Michele Fratianni, Paolo Savona, and John J. Kirton

The Challenge of Growth and Development

The central challenge facing the G8 leaders meeting at Kananaskis, Alberta, on 26-27 June 2002 was lifting economic growth in Africa — the one region most left out of the benefits that globalisation can bring. The issue of African development had also been at centre stage at the 2001 Summit in Genoa, but with a lesser focus and ambition. At Kananaskis the invited African leaders in attendance acknowledged, as their New Partnership for Africa’s Development (NEPAD) had emphasised, that African governments must take responsibility for their own development and governance, be accountable for their actions, and link aid to domestic performance. The G8 leaders, in turn, in their G8 Africa Action Plan, promised to raise aid spending and to direct a significant portion of it ‘to African nations that govern justly, invest in their own people and promote economic freedom’ (see Appendix I). According to the plan, aid will be spent to enhance peace, security, governance, trade and investment, debt relief, knowledge, health, agriculture, and water resources. While G8 and African leaders agreed that most of the financing for Africa’s development would flow from the repatriation of Africans’ own savings, foreign direct investment (FDI), trade liberalisation and debt relief, enhanced flows of official development assistance (ODA) from G8 and other donors were critical components as well. Certainly, aid was the centrepiece subject as G8 and African commentators and citizens judged how successful the Kananaskis Summit had been, and how successful NEPAD and the G8 Africa Action Plan were likely to be.
African leaders were pleased by the G8’s reaction at Kananaskis. Yet the African leaders along with others waited for deeds to follow words. However, there also remain more fundamental questions, directed at whether even a fully implemented program will accomplish the ambitious task of actually delivering to Africans the development they deserve. Does ODA actually raise standards of living in the receiving country? Does aid affect the receiving country’s economic growth, and do so in the desired way? Does the form in which aid is given materially affect outcomes in the receiving countries? These are legitimate issues that NEPAD and the G8 Africa Action Plan bring to the foreground, especially as their design for African development is significantly different than the approaches that have usually prevailed and often failed in the past.
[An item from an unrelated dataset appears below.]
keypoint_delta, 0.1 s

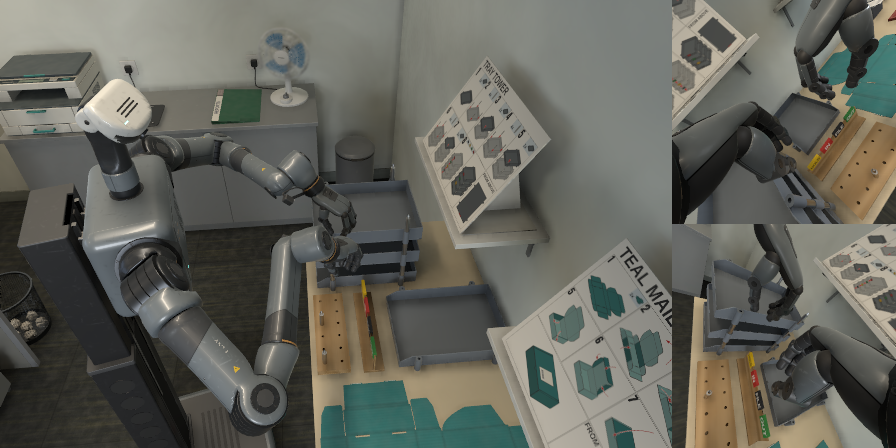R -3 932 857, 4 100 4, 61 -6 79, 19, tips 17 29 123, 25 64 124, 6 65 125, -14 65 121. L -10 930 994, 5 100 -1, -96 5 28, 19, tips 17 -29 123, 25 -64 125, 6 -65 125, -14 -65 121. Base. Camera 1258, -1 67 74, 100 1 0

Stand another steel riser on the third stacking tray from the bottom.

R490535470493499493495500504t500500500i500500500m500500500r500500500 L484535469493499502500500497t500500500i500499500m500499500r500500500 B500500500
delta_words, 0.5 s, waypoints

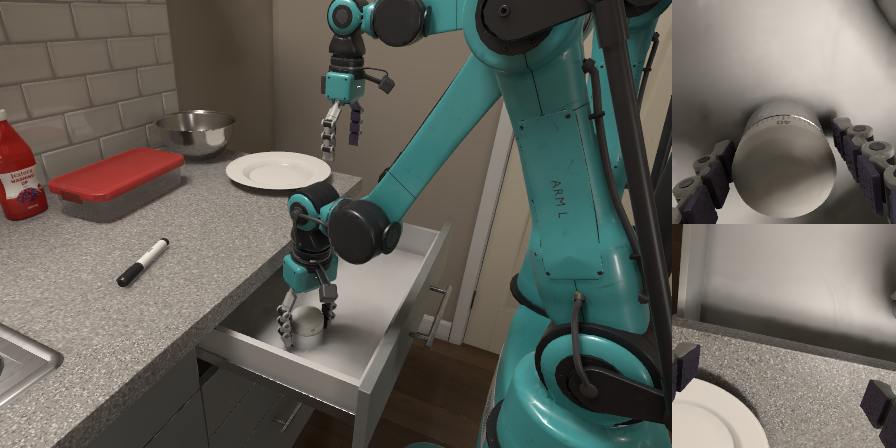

Determinants of Economic Growth

To begin this inquiry into more fundamental questions, it is important to ask what the basic determinants of economic growth are (Fratianni and Huang 1995). The following essentials are clear. First, labour productivity is an important determinant of per capita output, which is a measure of economic well-being. In an economy where the ratio of working people to population is constant, changes in per capita output perfectly mirror changes in labour productivity. Second, labour productivity differs markedly among countries, with rich countries having higher labour productivity than poor countries. Third, capital deepening — a higher ratio of physical capital to labour — improves labour productivity, but at rapidly diminishing rates.
Fourth, technological progress plays a much bigger role in the growth process than the accumulation of physical capital does. Such technological progress comes in different forms and shapes. Information and communications technology (ICT) is the latest wave of technological progress. The ICT revolution means that information is processed and delivered more efficiently; that business can manage production and distribution, including inventory, more efficiently; and that processes and products can be redesigned and improved faster than before. Thus ICT not only lowers production and transaction costs, but also speeds innovation. The data, at least for the United States and Canada, are now starting to show the positive effects of ICT, as Chapters 2 and 3 discuss in detail. In the U.S., as Chapter 3 indicates, ICT accounts for 75 percent of the almost one percentage point increase in labour productivity that has taken place from 1973-1995 to 1995-2000. In Canada, the contribution of ICT to labour productivity has been estimated at approximately one third. In both cases it is the use of ICT, more than the growth of the ICT manufacturing sector, that produces the greatest results.
Fifth, productivity growth correlates positively with the stock of human capital. Education and learning by doing are two critical ways to raise human capital. In education, not surprisingly, quality works better than quantity. However, for a given level of quality, more schooling leads to more growth. For some growth theorists, human capital enrichment can potentially propel the economic system from a state of constant returns to the blessed state of increasing returns. The implication is that spending on education and training has high payoffs.
Sixth, more open economies tend to have higher growth than closed economies. One possible mechanism is the effect of competition when borders are relatively open. Another, as Chapter 2 elaborates, is the spillover effect in the development of knowledge across industries and across borders.
Seventh, population growth is a deterrent to economic growth, a result that partially vindicates the seminal work by Thomas Malthus (1798). Population growth is higher in poor countries than in rich countries, although causality between income and population growth may well run in both directions.
The final facts relating to the nexus between growth performance and government policy are particularly important for foreign aid. Government policy matters a great deal for economic growth. There are at least three aspects of government policy relevant here. The first is the basic regime of law, order, and respect for property rights. Political upheaval and revolutions are negatively correlated with economic growth. The fact that peace, order, and good government are essential is not surprising, given the basic intuition that economic transactions must be hindered by chaos and enhanced by a stable rule of law and well-received customs and norms. The second aspect is that government can influence the stability of macroeconomic variables through regime choice. Stable macroeconomic policies foster economic growth. The third aspect is that a government can determine the international trade regime, making it open or closed. As already stated, open economies tend to grow faster than closed economies.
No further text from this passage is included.